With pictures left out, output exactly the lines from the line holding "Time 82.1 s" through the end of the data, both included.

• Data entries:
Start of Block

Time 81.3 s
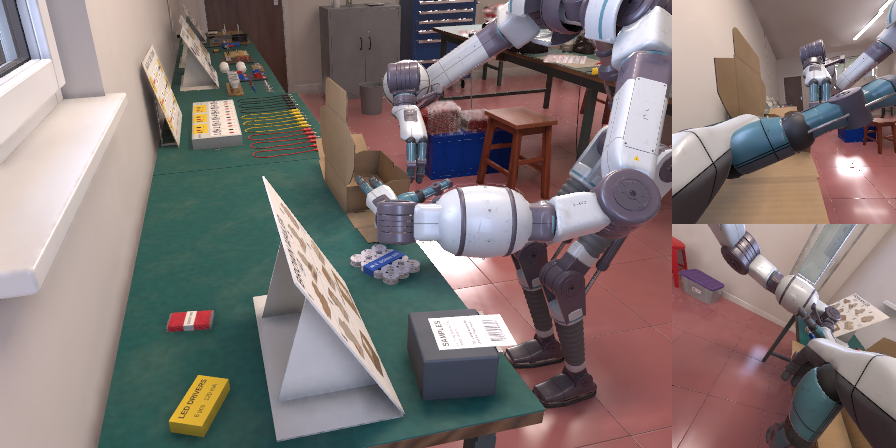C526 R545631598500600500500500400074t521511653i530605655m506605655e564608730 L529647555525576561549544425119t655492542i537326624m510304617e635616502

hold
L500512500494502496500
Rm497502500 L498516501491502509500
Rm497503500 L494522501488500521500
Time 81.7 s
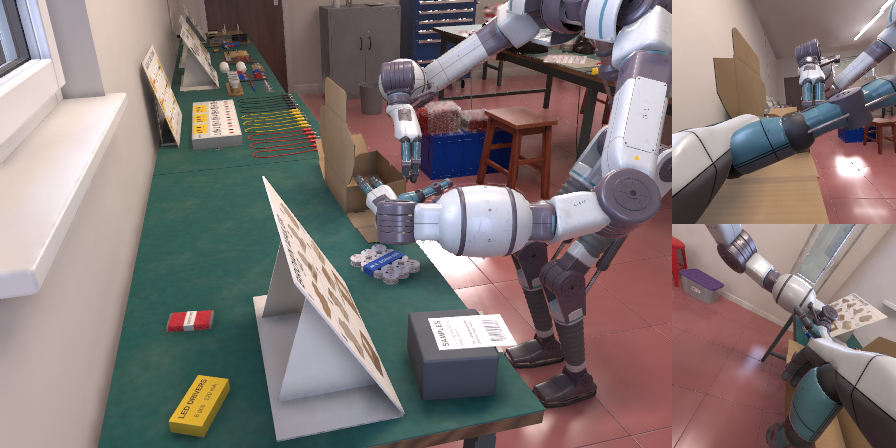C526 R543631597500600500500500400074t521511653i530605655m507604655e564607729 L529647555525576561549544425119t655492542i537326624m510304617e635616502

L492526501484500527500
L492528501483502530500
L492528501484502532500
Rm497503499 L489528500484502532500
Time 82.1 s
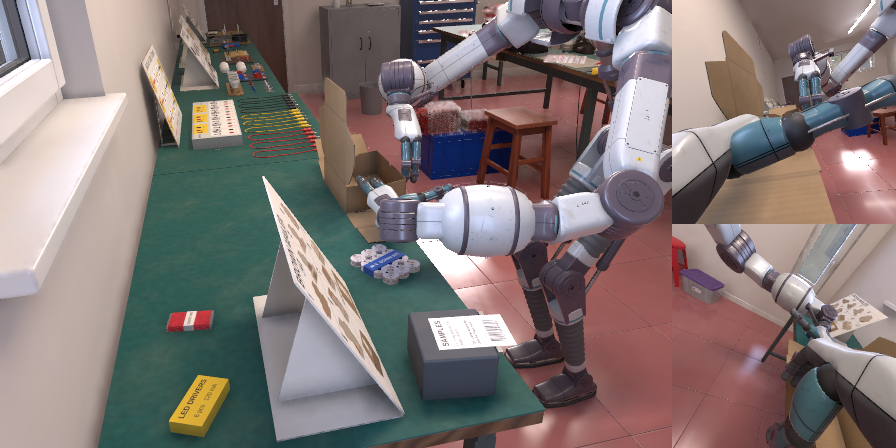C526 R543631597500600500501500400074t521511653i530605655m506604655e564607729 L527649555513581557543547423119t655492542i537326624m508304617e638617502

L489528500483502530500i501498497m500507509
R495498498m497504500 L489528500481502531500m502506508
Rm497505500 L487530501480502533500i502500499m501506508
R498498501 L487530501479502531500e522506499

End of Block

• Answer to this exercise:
Time 82.1 s
C526 R543631597500600500501500400074t521511653i530605655m506604655e564607729 L527649555513581557543547423119t655492542i537326624m508304617e638617502

L489528500483502530500i501498497m500507509
R495498498m497504500 L489528500481502531500m502506508
Rm497505500 L487530501480502533500i502500499m501506508
R498498501 L487530501479502531500e522506499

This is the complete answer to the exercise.